In fact, the output shows us the “last_hidden_state”, which is a tensor. This tensor contains the hidden states for each token in the input sequence. Each token is represented by a vector in a sequence of vectors. Each vector captures contextual information about the token based on the surrounding tokens.

Notice also the “hidden_states=None” and “attentions=None” that we specified.

In transformer-based models like DistilBERT, the hidden states and attention weights are crucial components that provide insights into how the model processes and understands the input text. Visual of hidden states and attention weights

Like we’ve already talked about, hidden states are representations of the input text at various layers of the model. Each layer’s hidden state captures information about the tokens’ contextual relationships.

Attention mechanisms help the model focus on different parts of the input text while processing each token. Attention weights show the importance of each token’s interaction with other tokens in the sequence.

In our current output, both “hidden_states” and “attentions” are “None”. So what does that mean?

This indicates that the model wasn’t specifically configured to return these components during inference. We could certainly configure the model to output these components if we had a task that required accessing them. However, in our case, we’re pretty much solely interested in the final hidden states and so we don’t need to worry about that.

Reasoning About Hidden States

Speaking of those “final hidden states”, let’s check on that.

print(model_outputs.last_hidden_state.size())

1	print(model_outputs.last_hidden_state.size())

The output is:


torch.Size([1, 7, 768])

The tensor size corresponds to the shape of the “last_hidden_state” tensor in the model_outputs we obtained from the DistilBERT model’s forward pass. The dimensions are [batch size, number of tokens, hidden states].

The first dimension represents the batch size. In this case, we processed a single input, so the batch size is 1. The second dimension corresponds to the sequence length of the input. The input text “i didnt feel humiliated” was tokenized into 7 tokens. The third dimension is the size of each token’s hidden state. In the case of DistilBERT, this is the size of the embedding and hidden state vectors, which ended up being 768.

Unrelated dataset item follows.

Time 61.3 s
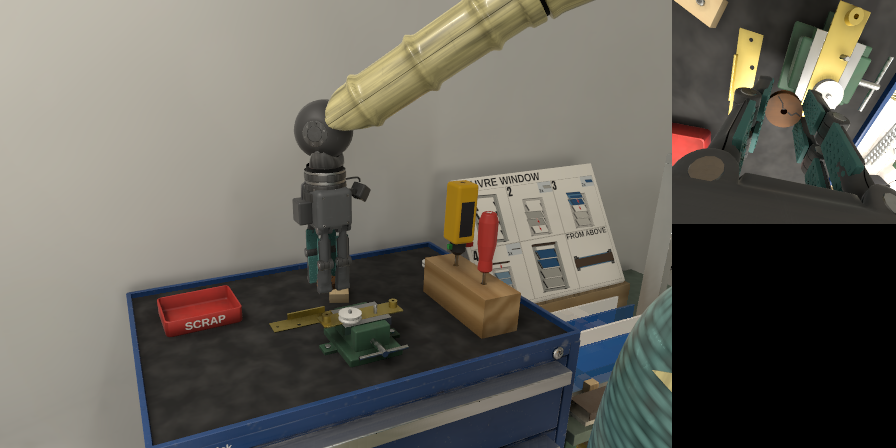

The output thus indicates that we have a single batch with 7 tokens, and each token is represented by a vector of size 768. And what that tells us is that, this case, we need a 768-dimensional vector is for each of the seven input tokens.

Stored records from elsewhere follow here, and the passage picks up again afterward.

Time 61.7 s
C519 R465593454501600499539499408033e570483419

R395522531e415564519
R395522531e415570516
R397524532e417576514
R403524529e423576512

Let’s actually refine our print statement a bit:

print(model_outputs.last_hidden_state[:, 0].size())

1	print(model_outputs.last_hidden_state[:, 0].size())

This gets you:


torch.Size([1, 768])

But what’s going on here?

In classification tasks, you’re often interested in making a prediction based on the entire sequence, not individual tokens. Remember how we had that [CLS] token? This is the one that was a special token added at the beginning of sequences. What this means is that the hidden state of the [CLS] token can capture a representation of the whole sequence that’s useful for classification.

So the [:, 0] is a slice that selects all batches (:) and the first token (0), which is the [CLS] token.

So why is the “7” gone from our output? And why does that make sense?

Keep in mind that the 7 in the original tensor shape represents the sequence length of the input text. The sequence length indicates how many tokens are in the input sequence. In our case, the input text “i didnt feel humiliated” was tokenized into seven tokens.

When we changed our logic to retrieve last_hidden_state[:, 0].size(), we specifically extracted the hidden state of the [CLS] token using the index 0. This [CLS] token’s hidden state is a single vector that captures the overall representation of the sequence.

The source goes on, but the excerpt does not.